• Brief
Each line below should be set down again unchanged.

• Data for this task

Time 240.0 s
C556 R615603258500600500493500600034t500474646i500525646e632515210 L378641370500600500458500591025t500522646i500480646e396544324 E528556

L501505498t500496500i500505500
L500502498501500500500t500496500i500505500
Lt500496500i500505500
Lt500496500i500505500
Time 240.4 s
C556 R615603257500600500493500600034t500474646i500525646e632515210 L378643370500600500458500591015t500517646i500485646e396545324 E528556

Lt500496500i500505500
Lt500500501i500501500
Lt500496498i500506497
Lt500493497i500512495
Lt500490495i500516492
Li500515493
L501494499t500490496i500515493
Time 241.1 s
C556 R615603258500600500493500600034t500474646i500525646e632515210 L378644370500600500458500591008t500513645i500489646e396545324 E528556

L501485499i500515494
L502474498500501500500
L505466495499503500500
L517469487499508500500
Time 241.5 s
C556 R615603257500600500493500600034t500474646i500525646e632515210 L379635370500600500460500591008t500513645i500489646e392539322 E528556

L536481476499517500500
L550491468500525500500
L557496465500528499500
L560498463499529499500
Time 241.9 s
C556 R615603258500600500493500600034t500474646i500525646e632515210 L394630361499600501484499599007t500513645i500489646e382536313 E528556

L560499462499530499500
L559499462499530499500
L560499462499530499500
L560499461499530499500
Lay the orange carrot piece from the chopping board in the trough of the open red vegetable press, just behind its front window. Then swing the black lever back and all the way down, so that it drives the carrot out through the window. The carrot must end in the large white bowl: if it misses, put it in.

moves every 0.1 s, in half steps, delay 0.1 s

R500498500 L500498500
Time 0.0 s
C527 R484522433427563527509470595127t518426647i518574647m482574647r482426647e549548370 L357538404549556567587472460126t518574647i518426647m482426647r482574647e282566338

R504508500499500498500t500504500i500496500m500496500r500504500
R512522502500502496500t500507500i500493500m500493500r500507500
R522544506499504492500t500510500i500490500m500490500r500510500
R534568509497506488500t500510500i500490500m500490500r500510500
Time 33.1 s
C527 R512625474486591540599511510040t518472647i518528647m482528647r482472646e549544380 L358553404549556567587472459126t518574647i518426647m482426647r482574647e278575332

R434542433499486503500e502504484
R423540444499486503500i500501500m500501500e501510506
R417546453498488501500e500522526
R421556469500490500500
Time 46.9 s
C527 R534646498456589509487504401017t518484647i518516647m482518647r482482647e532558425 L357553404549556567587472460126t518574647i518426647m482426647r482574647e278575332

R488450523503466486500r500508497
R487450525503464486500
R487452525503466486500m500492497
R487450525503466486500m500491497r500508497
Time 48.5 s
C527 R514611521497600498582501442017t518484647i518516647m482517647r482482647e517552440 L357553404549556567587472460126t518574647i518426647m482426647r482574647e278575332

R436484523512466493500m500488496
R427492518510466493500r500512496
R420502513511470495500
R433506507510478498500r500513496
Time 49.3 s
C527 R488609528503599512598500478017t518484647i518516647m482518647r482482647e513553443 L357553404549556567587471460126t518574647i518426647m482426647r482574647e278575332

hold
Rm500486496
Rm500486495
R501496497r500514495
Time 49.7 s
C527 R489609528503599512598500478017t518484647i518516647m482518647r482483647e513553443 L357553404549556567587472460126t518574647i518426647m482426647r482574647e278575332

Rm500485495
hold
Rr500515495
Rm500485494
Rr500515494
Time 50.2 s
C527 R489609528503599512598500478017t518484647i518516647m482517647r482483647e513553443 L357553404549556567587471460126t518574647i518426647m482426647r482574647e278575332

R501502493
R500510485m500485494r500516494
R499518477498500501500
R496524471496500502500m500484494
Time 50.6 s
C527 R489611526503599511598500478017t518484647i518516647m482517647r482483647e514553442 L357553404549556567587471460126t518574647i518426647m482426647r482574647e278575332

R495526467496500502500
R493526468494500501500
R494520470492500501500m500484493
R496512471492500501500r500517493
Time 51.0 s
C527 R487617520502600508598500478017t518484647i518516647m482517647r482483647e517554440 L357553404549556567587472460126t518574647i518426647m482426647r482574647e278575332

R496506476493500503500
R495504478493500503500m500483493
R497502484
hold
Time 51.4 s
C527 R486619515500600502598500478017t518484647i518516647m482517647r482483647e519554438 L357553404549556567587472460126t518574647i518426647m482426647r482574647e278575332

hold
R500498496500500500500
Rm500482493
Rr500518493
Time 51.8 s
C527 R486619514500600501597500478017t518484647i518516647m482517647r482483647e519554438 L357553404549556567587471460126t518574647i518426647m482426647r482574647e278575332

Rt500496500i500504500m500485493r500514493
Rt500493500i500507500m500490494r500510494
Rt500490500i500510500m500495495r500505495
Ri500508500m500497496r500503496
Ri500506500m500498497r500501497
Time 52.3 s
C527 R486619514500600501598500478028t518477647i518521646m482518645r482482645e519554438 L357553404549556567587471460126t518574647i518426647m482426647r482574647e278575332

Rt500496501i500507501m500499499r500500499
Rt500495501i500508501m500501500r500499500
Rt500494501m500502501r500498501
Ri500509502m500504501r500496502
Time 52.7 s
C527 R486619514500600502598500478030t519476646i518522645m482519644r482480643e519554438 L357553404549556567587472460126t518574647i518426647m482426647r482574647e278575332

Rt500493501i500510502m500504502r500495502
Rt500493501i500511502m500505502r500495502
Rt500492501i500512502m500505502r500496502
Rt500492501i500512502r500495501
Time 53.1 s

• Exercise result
Time 240.0 s
C556 R615603258500600500493500600034t500474646i500525646e632515210 L378641370500600500458500591025t500522646i500480646e396544324 E528556

L501505498t500496500i500505500
L500502498501500500500t500496500i500505500
Lt500496500i500505500
Lt500496500i500505500
Time 240.4 s
C556 R615603257500600500493500600034t500474646i500525646e632515210 L378643370500600500458500591015t500517646i500485646e396545324 E528556

Lt500496500i500505500
Lt500500501i500501500
Lt500496498i500506497
Lt500493497i500512495
Lt500490495i500516492
Li500515493
L501494499t500490496i500515493
Time 241.1 s
C556 R615603258500600500493500600034t500474646i500525646e632515210 L378644370500600500458500591008t500513645i500489646e396545324 E528556

L501485499i500515494
L502474498500501500500
L505466495499503500500
L517469487499508500500
Time 241.5 s
C556 R615603257500600500493500600034t500474646i500525646e632515210 L379635370500600500460500591008t500513645i500489646e392539322 E528556

L536481476499517500500
L550491468500525500500
L557496465500528499500
L560498463499529499500
Time 241.9 s
C556 R615603258500600500493500600034t500474646i500525646e632515210 L394630361499600501484499599007t500513645i500489646e382536313 E528556

L560499462499530499500
L559499462499530499500
L560499462499530499500
L560499461499530499500
Lay the orange carrot piece from the chopping board in the trough of the open red vegetable press, just behind its front window. Then swing the black lever back and all the way down, so that it drives the carrot out through the window. The carrot must end in the large white bowl: if it misses, put it in.

moves every 0.1 s, in half steps, delay 0.1 s

R500498500 L500498500
Time 0.0 s
C527 R484522433427563527509470595127t518426647i518574647m482574647r482426647e549548370 L357538404549556567587472460126t518574647i518426647m482426647r482574647e282566338

R504508500499500498500t500504500i500496500m500496500r500504500
R512522502500502496500t500507500i500493500m500493500r500507500
R522544506499504492500t500510500i500490500m500490500r500510500
R534568509497506488500t500510500i500490500m500490500r500510500
Time 33.1 s
C527 R512625474486591540599511510040t518472647i518528647m482528647r482472646e549544380 L358553404549556567587472459126t518574647i518426647m482426647r482574647e278575332

R434542433499486503500e502504484
R423540444499486503500i500501500m500501500e501510506
R417546453498488501500e500522526
R421556469500490500500
Time 46.9 s
C527 R534646498456589509487504401017t518484647i518516647m482518647r482482647e532558425 L357553404549556567587472460126t518574647i518426647m482426647r482574647e278575332

R488450523503466486500r500508497
R487450525503464486500
R487452525503466486500m500492497
R487450525503466486500m500491497r500508497
Time 48.5 s
C527 R514611521497600498582501442017t518484647i518516647m482517647r482482647e517552440 L357553404549556567587472460126t518574647i518426647m482426647r482574647e278575332

R436484523512466493500m500488496
R427492518510466493500r500512496
R420502513511470495500
R433506507510478498500r500513496
Time 49.3 s
C527 R488609528503599512598500478017t518484647i518516647m482518647r482482647e513553443 L357553404549556567587471460126t518574647i518426647m482426647r482574647e278575332

hold
Rm500486496
Rm500486495
R501496497r500514495
Time 49.7 s
C527 R489609528503599512598500478017t518484647i518516647m482518647r482483647e513553443 L357553404549556567587472460126t518574647i518426647m482426647r482574647e278575332

Rm500485495
hold
Rr500515495
Rm500485494
Rr500515494
Time 50.2 s
C527 R489609528503599512598500478017t518484647i518516647m482517647r482483647e513553443 L357553404549556567587471460126t518574647i518426647m482426647r482574647e278575332

R501502493
R500510485m500485494r500516494
R499518477498500501500
R496524471496500502500m500484494
Time 50.6 s
C527 R489611526503599511598500478017t518484647i518516647m482517647r482483647e514553442 L357553404549556567587471460126t518574647i518426647m482426647r482574647e278575332

R495526467496500502500
R493526468494500501500
R494520470492500501500m500484493
R496512471492500501500r500517493
Time 51.0 s
C527 R487617520502600508598500478017t518484647i518516647m482517647r482483647e517554440 L357553404549556567587472460126t518574647i518426647m482426647r482574647e278575332

R496506476493500503500
R495504478493500503500m500483493
R497502484
hold
Time 51.4 s
C527 R486619515500600502598500478017t518484647i518516647m482517647r482483647e519554438 L357553404549556567587472460126t518574647i518426647m482426647r482574647e278575332

hold
R500498496500500500500
Rm500482493
Rr500518493
Time 51.8 s
C527 R486619514500600501597500478017t518484647i518516647m482517647r482483647e519554438 L357553404549556567587471460126t518574647i518426647m482426647r482574647e278575332

Rt500496500i500504500m500485493r500514493
Rt500493500i500507500m500490494r500510494
Rt500490500i500510500m500495495r500505495
Ri500508500m500497496r500503496
Ri500506500m500498497r500501497
Time 52.3 s
C527 R486619514500600501598500478028t518477647i518521646m482518645r482482645e519554438 L357553404549556567587471460126t518574647i518426647m482426647r482574647e278575332

Rt500496501i500507501m500499499r500500499
Rt500495501i500508501m500501500r500499500
Rt500494501m500502501r500498501
Ri500509502m500504501r500496502
Time 52.7 s
C527 R486619514500600502598500478030t519476646i518522645m482519644r482480643e519554438 L357553404549556567587472460126t518574647i518426647m482426647r482574647e278575332

Rt500493501i500510502m500504502r500495502
Rt500493501i500511502m500505502r500495502
Rt500492501i500512502m500505502r500496502
Rt500492501i500512502r500495501
Time 53.1 s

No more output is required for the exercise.